Not only do corporate treasurers have to ensure water tight controls in all their operations and risk management, they have to prove it by having full records of what has been carried out and why. Compliance with Sarbanes-Oxley and the accounting regulations from the International Accounting Standards Board is a major commitment for all corporate treasury departments. Corporate Control Framework
The first step in ensuring control is to set up a corporate control framework which will include:
- the roles and responsibilities, and decision-making authority for the board of directors, the finance/treasury sub-committee, the finance director, treasurer, treasury advisory committee and the treasury team
- definition of the roles and responsibilities when cash and treasury management is carried out in subsidiaries or operating units
- authority levels for all treasury functions
- specification of the management information that will be provided for each level of management.

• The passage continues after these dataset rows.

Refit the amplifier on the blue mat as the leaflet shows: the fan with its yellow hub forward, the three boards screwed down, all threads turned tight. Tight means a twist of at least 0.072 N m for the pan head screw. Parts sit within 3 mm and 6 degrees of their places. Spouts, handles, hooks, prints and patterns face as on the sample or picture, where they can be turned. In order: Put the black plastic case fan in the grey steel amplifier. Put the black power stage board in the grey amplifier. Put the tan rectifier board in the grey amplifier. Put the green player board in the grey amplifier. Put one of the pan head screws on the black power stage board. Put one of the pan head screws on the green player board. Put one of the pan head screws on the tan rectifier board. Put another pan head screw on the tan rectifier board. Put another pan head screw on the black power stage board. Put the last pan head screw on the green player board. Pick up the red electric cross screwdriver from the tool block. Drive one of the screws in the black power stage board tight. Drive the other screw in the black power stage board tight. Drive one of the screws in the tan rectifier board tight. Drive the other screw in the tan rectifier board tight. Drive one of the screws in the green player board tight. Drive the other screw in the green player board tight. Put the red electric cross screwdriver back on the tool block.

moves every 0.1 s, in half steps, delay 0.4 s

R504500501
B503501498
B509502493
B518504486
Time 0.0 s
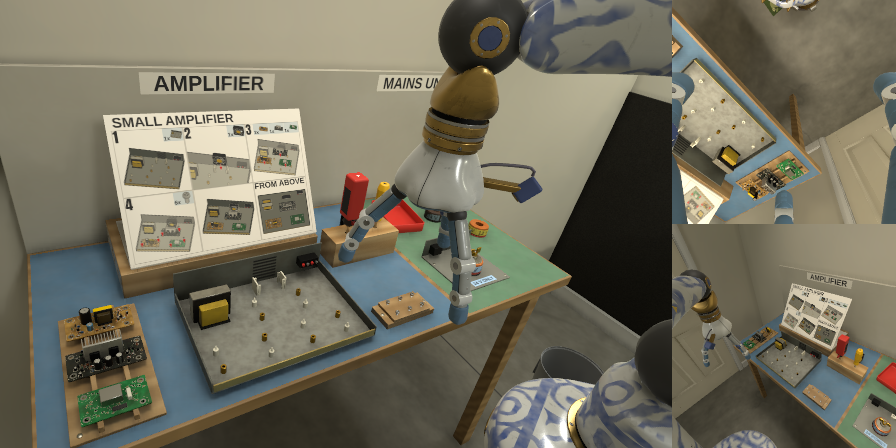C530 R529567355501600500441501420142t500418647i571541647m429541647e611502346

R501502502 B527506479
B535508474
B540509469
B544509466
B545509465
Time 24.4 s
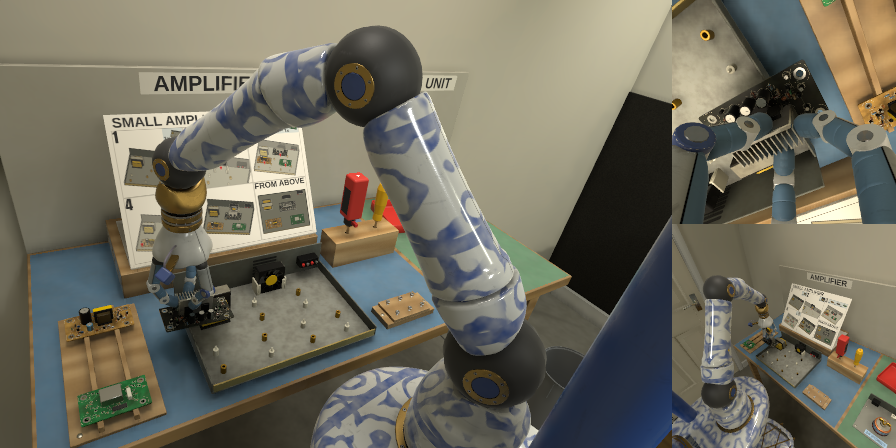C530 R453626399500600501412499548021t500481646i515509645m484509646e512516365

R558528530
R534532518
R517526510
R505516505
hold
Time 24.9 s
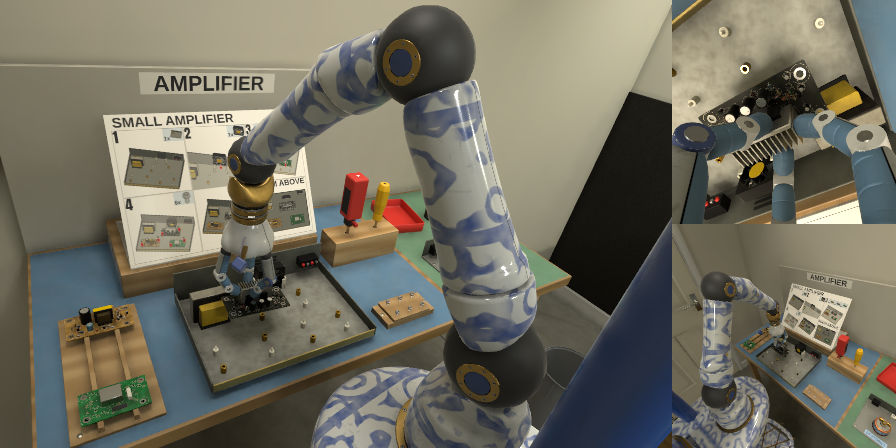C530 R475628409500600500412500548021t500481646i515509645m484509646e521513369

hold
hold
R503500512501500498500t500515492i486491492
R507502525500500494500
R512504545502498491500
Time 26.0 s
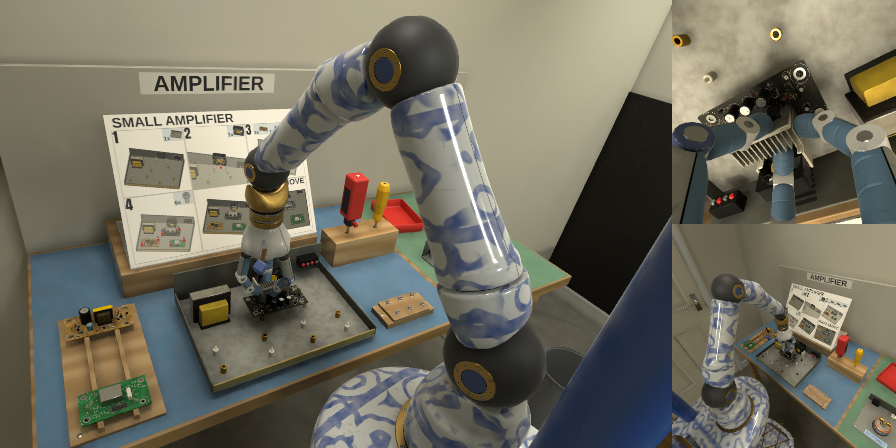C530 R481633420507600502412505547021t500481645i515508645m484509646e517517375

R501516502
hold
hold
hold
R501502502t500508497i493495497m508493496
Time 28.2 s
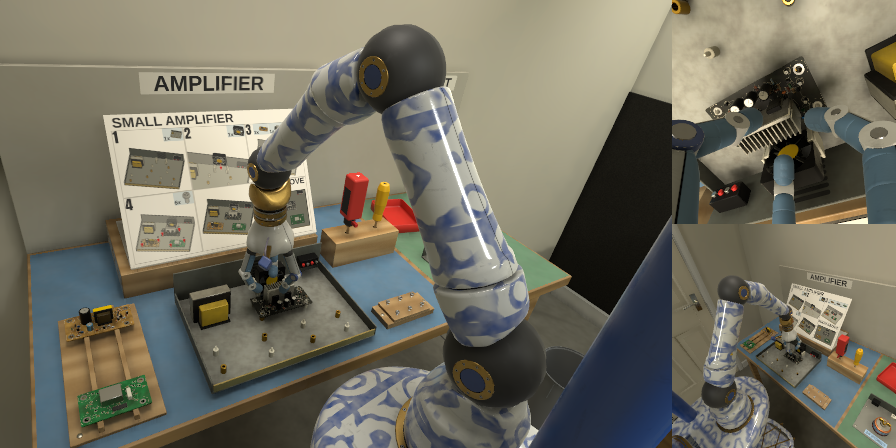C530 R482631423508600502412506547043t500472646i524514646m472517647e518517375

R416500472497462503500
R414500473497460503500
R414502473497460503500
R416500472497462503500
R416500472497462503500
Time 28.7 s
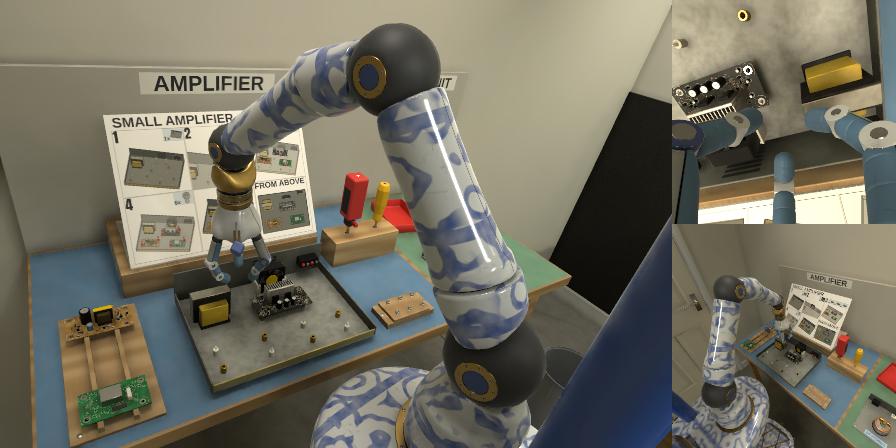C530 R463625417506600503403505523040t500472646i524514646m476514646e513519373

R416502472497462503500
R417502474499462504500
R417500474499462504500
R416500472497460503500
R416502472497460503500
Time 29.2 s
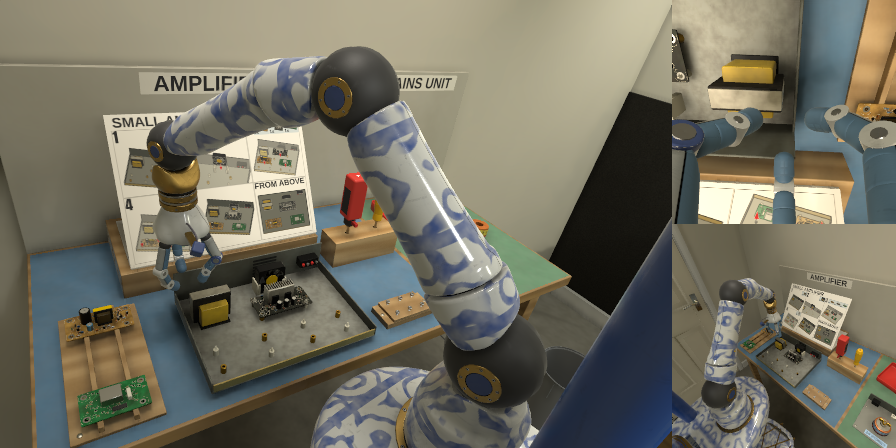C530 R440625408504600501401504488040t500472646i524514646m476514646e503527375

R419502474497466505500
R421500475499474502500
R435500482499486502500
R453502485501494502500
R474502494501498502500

- description of the critical internal treasury controls
- statement of how the performance of the corporate treasury department will be measured and audited
- details of who is responsible for approving and reviewing the control framework.
Treasury governance control frameworks provide the platform for full and complete control of the corporate treasury department's operations, but they also have to prove compliance with a range of different regulations and standards.
To satisfy the regulators' corporate treasury departments need to provide full process and data audit trails. This requires full electronic disclosure of all relevant documents, including all electronic files, details of financial transactions, e-mails, phone text and instant messages held within the corporate treasury department's systems and databases. This requires:
- development of policies on what data is to be kept and what can be destroyed
- adoption of these data-management policies in all departments and units
- development of standardised procedures to respond to enquiries from the regulators.
There is a wide range of systems and services that enable companies to manage their compliance in spreadsheets and other systems plus electronic data tracking systems searching e-mail and other databases across the organisation including the ERP systems and the corporate treasury department's cash and treasury management systems to ensure compliance throughout the whole company.
From time-to-time the company's board may ask for an internal audit of the treasury department and their activities so that they can be sure that they are properly controlled and effectively managed. The audit needs to examine:
- the department's mission, objectives and strategies complement and enhance the company's business and financial objectives
- the appropriate organisation and procedures are in place
- treasury department's decision-making is rigorous and effectively managed
- risk management identifies the full implications and impacts of the financial risks facing the company and are controlled as directed by the board
- the management information systems provide the required information in a timely manner to ensure all processes, risks and exposures can be carried out effectively.
The audit also needs to cover the corporate treasury department's governance infrastructure, and policy and strategy.